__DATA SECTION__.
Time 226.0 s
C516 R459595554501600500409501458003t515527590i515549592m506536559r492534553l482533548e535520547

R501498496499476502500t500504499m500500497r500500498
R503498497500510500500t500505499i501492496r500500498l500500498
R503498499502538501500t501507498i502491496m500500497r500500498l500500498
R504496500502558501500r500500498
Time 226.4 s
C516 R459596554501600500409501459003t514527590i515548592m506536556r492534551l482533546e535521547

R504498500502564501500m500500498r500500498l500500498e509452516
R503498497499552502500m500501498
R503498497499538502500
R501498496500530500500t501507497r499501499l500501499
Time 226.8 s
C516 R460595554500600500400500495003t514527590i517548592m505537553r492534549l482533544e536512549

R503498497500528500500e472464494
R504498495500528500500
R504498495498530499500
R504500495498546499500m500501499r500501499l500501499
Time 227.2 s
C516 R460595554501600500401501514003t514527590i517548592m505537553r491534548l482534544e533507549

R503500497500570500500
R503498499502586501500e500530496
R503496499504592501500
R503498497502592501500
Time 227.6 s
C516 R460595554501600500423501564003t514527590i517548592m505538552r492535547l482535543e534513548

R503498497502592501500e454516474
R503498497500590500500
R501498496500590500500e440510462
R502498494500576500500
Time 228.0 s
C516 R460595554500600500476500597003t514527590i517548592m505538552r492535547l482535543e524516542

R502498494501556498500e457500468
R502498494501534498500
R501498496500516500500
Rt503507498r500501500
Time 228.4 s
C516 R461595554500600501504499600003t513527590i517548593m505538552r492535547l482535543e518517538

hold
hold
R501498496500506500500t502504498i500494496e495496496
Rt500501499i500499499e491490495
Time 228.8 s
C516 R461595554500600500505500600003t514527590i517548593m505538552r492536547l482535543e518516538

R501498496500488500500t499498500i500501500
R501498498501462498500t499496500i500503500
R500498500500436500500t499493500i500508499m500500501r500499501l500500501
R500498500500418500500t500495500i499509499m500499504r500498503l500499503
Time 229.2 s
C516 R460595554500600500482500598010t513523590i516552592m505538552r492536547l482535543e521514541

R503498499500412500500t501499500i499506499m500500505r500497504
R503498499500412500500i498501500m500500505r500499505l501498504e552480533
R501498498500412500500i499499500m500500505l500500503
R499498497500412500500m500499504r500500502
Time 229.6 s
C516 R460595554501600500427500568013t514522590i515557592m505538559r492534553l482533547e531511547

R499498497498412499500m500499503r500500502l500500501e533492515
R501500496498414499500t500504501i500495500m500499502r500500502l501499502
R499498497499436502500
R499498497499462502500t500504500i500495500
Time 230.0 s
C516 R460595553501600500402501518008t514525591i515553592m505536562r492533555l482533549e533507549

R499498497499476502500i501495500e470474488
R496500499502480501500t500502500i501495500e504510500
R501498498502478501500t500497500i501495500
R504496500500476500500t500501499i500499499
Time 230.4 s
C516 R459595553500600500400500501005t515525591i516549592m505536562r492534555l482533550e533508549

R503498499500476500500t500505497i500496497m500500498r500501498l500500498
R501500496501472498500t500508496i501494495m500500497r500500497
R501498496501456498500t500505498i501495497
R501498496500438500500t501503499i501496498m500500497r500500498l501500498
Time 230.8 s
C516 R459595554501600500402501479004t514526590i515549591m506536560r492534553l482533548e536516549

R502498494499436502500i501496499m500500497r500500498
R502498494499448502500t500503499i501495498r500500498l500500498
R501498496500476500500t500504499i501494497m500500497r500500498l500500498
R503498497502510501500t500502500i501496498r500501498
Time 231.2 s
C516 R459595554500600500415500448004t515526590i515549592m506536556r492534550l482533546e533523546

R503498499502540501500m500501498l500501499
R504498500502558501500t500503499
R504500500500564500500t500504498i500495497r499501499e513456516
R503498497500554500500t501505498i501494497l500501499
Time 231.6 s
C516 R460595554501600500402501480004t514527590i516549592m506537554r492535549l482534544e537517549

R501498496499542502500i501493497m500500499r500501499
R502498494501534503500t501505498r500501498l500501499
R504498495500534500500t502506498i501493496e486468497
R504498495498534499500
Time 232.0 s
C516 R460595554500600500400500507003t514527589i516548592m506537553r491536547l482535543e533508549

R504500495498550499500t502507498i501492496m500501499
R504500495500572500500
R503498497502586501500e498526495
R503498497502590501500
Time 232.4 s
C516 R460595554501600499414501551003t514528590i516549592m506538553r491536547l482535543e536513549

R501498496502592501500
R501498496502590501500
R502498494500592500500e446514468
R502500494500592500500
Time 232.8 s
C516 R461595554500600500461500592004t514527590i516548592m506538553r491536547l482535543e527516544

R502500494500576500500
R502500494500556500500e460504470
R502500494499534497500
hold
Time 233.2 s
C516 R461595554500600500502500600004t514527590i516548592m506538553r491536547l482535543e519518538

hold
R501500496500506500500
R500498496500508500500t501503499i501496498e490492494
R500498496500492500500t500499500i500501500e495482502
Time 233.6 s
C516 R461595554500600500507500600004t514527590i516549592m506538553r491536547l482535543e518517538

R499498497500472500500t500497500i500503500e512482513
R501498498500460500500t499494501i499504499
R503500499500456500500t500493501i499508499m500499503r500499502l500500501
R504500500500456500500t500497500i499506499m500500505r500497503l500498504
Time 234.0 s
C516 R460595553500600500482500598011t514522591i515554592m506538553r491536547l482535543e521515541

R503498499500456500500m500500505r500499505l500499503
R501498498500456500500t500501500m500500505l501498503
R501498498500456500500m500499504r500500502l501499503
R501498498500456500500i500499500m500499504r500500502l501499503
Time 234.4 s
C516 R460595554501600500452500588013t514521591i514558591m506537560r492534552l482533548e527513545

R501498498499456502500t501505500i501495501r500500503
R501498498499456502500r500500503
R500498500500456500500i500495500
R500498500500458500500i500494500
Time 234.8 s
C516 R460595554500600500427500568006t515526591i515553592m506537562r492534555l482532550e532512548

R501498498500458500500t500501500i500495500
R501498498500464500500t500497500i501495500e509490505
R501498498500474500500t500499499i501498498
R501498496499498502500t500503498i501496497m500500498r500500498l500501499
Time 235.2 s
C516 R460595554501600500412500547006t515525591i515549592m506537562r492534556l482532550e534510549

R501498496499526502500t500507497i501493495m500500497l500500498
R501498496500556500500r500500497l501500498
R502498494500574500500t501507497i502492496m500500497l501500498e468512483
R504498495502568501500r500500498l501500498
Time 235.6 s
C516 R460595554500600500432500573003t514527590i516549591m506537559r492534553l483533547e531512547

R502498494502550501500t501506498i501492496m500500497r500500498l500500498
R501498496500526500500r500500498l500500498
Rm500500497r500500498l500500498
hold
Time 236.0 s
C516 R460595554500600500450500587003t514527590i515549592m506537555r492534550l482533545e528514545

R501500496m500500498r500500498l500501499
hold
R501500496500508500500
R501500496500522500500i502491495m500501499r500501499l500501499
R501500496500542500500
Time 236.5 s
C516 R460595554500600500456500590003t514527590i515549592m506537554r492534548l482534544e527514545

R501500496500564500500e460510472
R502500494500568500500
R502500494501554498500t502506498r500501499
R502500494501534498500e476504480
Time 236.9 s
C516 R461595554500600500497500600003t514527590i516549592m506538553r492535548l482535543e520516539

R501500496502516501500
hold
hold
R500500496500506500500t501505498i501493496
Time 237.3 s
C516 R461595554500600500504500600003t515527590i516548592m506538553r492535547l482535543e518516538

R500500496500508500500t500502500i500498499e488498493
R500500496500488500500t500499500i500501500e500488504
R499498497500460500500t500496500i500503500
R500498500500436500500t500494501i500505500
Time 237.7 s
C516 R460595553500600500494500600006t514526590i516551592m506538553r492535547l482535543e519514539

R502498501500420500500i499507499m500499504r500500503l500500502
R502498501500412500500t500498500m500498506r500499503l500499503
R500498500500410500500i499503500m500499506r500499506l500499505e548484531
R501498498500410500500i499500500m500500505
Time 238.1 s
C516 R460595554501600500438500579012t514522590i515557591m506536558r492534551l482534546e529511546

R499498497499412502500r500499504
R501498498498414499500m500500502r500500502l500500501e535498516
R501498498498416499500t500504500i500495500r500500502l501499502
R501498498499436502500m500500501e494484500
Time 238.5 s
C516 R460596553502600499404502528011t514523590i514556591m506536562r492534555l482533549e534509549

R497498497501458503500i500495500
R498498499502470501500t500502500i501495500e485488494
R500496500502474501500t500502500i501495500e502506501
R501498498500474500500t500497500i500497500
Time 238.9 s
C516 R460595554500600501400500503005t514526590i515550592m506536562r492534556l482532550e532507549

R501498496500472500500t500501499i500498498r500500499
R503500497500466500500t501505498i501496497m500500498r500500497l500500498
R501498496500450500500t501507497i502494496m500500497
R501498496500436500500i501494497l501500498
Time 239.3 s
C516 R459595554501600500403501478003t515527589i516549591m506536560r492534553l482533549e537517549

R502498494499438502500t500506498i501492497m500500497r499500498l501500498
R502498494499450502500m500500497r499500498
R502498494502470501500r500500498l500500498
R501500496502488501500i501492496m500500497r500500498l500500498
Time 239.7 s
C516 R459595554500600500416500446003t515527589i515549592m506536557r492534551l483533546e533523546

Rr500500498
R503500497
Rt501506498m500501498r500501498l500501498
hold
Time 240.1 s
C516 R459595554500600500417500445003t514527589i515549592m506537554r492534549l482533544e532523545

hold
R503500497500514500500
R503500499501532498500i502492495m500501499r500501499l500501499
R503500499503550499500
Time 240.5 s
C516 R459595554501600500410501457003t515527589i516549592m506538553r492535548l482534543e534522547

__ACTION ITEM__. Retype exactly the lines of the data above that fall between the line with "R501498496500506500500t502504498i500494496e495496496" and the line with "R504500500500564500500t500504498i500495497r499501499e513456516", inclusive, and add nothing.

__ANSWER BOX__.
R501498496500506500500t502504498i500494496e495496496
Rt500501499i500499499e491490495
Time 228.8 s
C516 R461595554500600500505500600003t514527590i517548593m505538552r492536547l482535543e518516538

R501498496500488500500t499498500i500501500
R501498498501462498500t499496500i500503500
R500498500500436500500t499493500i500508499m500500501r500499501l500500501
R500498500500418500500t500495500i499509499m500499504r500498503l500499503
Time 229.2 s
C516 R460595554500600500482500598010t513523590i516552592m505538552r492536547l482535543e521514541

R503498499500412500500t501499500i499506499m500500505r500497504
R503498499500412500500i498501500m500500505r500499505l501498504e552480533
R501498498500412500500i499499500m500500505l500500503
R499498497500412500500m500499504r500500502
Time 229.6 s
C516 R460595554501600500427500568013t514522590i515557592m505538559r492534553l482533547e531511547

R499498497498412499500m500499503r500500502l500500501e533492515
R501500496498414499500t500504501i500495500m500499502r500500502l501499502
R499498497499436502500
R499498497499462502500t500504500i500495500
Time 230.0 s
C516 R460595553501600500402501518008t514525591i515553592m505536562r492533555l482533549e533507549

R499498497499476502500i501495500e470474488
R496500499502480501500t500502500i501495500e504510500
R501498498502478501500t500497500i501495500
R504496500500476500500t500501499i500499499
Time 230.4 s
C516 R459595553500600500400500501005t515525591i516549592m505536562r492534555l482533550e533508549

R503498499500476500500t500505497i500496497m500500498r500501498l500500498
R501500496501472498500t500508496i501494495m500500497r500500497
R501498496501456498500t500505498i501495497
R501498496500438500500t501503499i501496498m500500497r500500498l501500498
Time 230.8 s
C516 R459595554501600500402501479004t514526590i515549591m506536560r492534553l482533548e536516549

R502498494499436502500i501496499m500500497r500500498
R502498494499448502500t500503499i501495498r500500498l500500498
R501498496500476500500t500504499i501494497m500500497r500500498l500500498
R503498497502510501500t500502500i501496498r500501498
Time 231.2 s
C516 R459595554500600500415500448004t515526590i515549592m506536556r492534550l482533546e533523546

R503498499502540501500m500501498l500501499
R504498500502558501500t500503499
R504500500500564500500t500504498i500495497r499501499e513456516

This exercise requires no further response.